Die bekannteste Sehenswürdigkeit der Stadt ist die Burg Palanok welche im 14. Jahrhundert errichtet wurde. Die Einwohnerzahl der Stadt beträgt 77.300 Menschen (nach der Volkszählung 2004). Das Besondere der Stadt Mukatschewe ist jeher ihr multinationaler Charakter, und auch heute leben hier Ukrainer, Russen, Juden, Deutsche, Roma und Magyaren zusammen, die auch verschiedenen religiösen Konfessionen angehören.

Im Rahmen des Königreichs Ungarn gehörte die Stadt zum Komitat Bereg. Die Burg von Mukatschewe (heute Burg Palanok), wurde wie die meisten Burgen in dieser Gegend, im 13. Jahrhundert nach dem Mongolen-Einfall vom ungarische König Bela IV. erbaut,  um die östlichen Grenzen Ungarns zu schützen.

1445 wurde die Stadt zu einer königlichen Freistadt erklärt. Die berühmtesten Inhaber der Burg waren die Familie Rákóczi.
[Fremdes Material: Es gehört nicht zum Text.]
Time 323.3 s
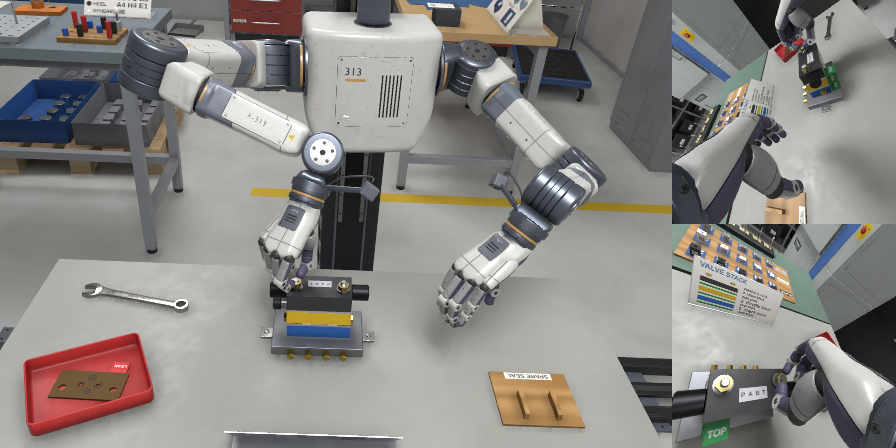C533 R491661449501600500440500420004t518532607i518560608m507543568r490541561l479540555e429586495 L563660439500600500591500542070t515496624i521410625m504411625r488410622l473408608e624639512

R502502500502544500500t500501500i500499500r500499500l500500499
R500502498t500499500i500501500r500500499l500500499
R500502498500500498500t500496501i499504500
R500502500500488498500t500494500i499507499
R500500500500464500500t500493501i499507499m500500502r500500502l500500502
Nach dem Ende des von Ferenz II. Rakoczi angeführten ungarischen Aufstands gegen die Habsburger verloren die Rákóczis die Burg. 1726 übertrugen dann die Habsburger die Burg samt der Stadt und Umgebung an die österreichische Familie Schönborn, die auch viele Deutsche in Mukatschewe ansiedelte. In dieser Zeit expandierte die Stadt flächenmäßig und wirtschaftlich.

Seit dem Ende des 18.Jahrhunderts bis 1897 wurde die Burg als Kaserne und Gefängnis benutzt. 1919 kam die Stadt zur neu gegründeten Tschechoslowakei und trug nun den Namen Mukačevo. Bis 1944 gab es einen hohen jüdischen Bevölkerungsanteil. Nach dem Einmarsch der deutschen Wehrmacht im März 1944 wurde bis im Juli die ganze jüdische Bevölkerung nach Auschwitz deportiert, wo über 80 % ermordet wurden. Am 26. Oktober 1944 wurde die Stadt von der Roten Armee im Zuge der Ostkarpatischen Operation erobert. Nach dem Ende des 2. Weltkrieges kam die Stadt zur Sowjetunion, als die Karpathenukraine der Ukrainischen Sozialistischen Sowjetrepublik zugeschlagen wurde. Jetzt ist Mukatschewe ein Teil der unabhängigen Ukraine.

Die Stadt ist ein Knotenpunkt zwischen der EU und Osteuropa. Mukatschewe ist ein Standort von Fabriken, die Bier, Wein, Tabak, Textil, Möbel und Lebensmitteln produzieren. Sehenswert ist der Basar im Stadtzentrum, der heutzutage der größte Basar der Provinz Transkarpatien ist. Es gibt ein buntes Angebot an Allerlei.

Zu den bedeutendsten Sehenswürdigkeiten der Stadt Mukatschewe gehören Burg Palanok, das Rathaus und unvergesslich sind der Besuch in der Altstadt und des Rákóczi-Palast, auch „Weißes Haus“ genannt.